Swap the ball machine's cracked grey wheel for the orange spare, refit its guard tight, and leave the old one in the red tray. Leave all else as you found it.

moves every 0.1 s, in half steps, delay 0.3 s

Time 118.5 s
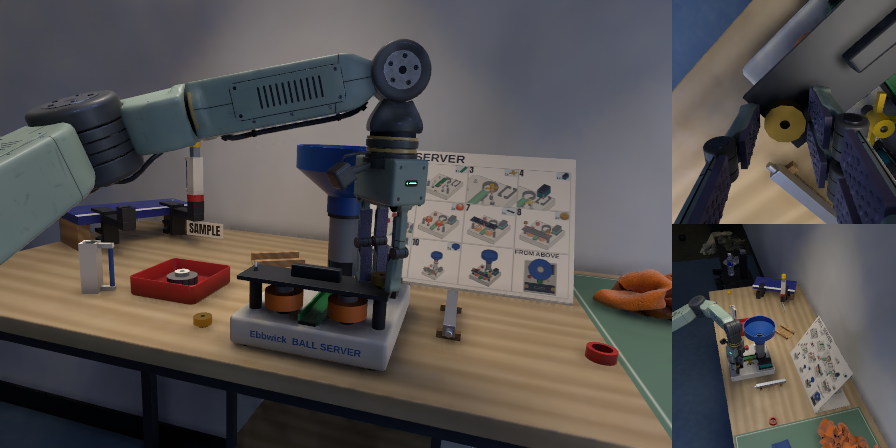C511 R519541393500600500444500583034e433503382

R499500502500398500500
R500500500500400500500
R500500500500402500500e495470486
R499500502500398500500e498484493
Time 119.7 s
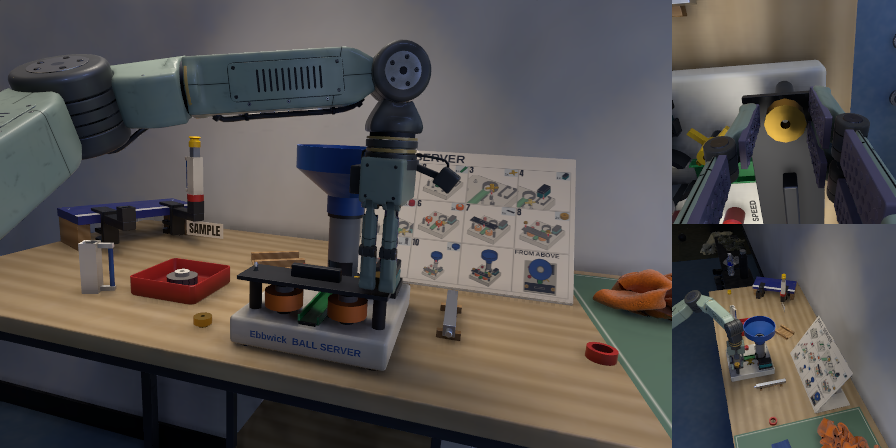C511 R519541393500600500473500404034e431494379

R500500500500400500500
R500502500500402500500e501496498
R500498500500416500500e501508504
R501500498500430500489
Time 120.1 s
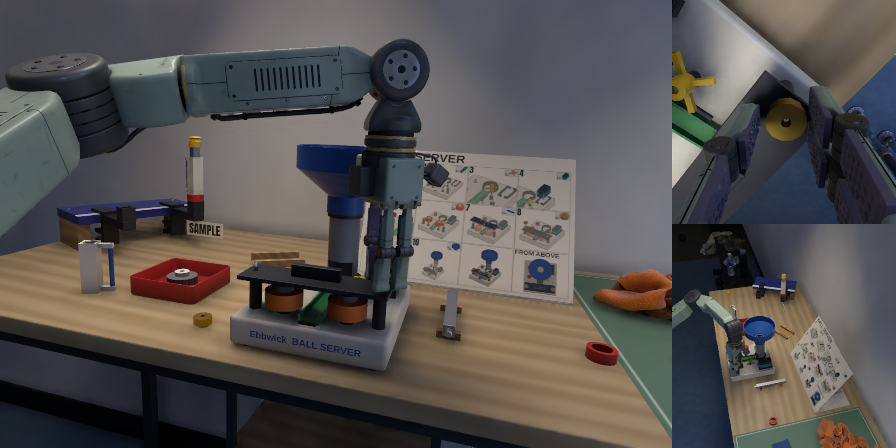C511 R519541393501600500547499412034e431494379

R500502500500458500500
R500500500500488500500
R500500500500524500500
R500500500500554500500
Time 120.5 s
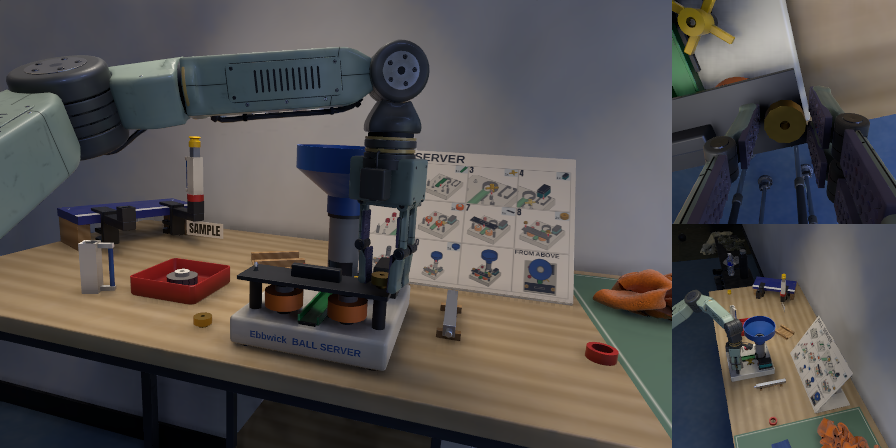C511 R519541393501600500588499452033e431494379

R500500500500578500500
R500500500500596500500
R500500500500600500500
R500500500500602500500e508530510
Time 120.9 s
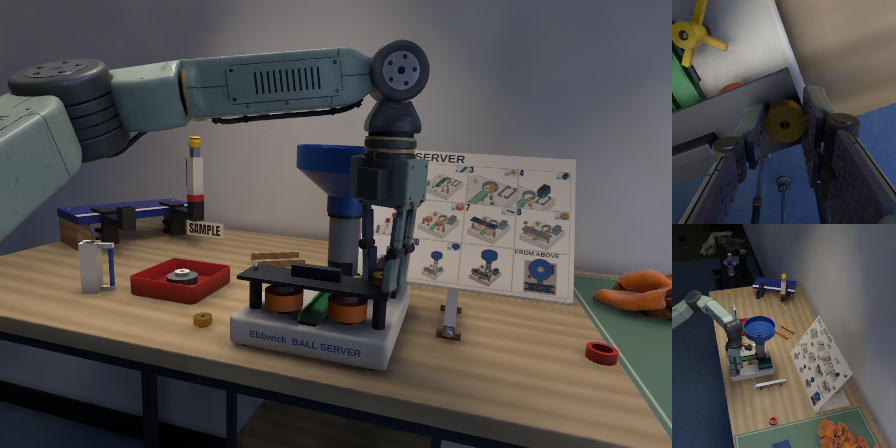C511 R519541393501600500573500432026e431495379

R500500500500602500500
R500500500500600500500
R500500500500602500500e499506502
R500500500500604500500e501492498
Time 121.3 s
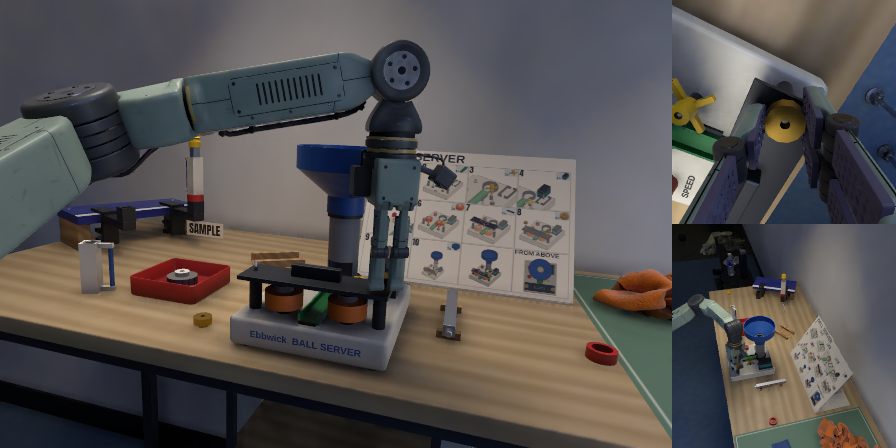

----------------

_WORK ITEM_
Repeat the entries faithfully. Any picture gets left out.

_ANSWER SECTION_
Swap the ball machine's cracked grey wheel for the orange spare, refit its guard tight, and leave the old one in the red tray. Leave all else as you found it.

moves every 0.1 s, in half steps, delay 0.3 s

Time 118.5 s
C511 R519541393500600500444500583034e433503382

R499500502500398500500
R500500500500400500500
R500500500500402500500e495470486
R499500502500398500500e498484493
Time 119.7 s
C511 R519541393500600500473500404034e431494379

R500500500500400500500
R500502500500402500500e501496498
R500498500500416500500e501508504
R501500498500430500489
Time 120.1 s
C511 R519541393501600500547499412034e431494379

R500502500500458500500
R500500500500488500500
R500500500500524500500
R500500500500554500500
Time 120.5 s
C511 R519541393501600500588499452033e431494379

R500500500500578500500
R500500500500596500500
R500500500500600500500
R500500500500602500500e508530510
Time 120.9 s
C511 R519541393501600500573500432026e431495379

R500500500500602500500
R500500500500600500500
R500500500500602500500e499506502
R500500500500604500500e501492498
Time 121.3 s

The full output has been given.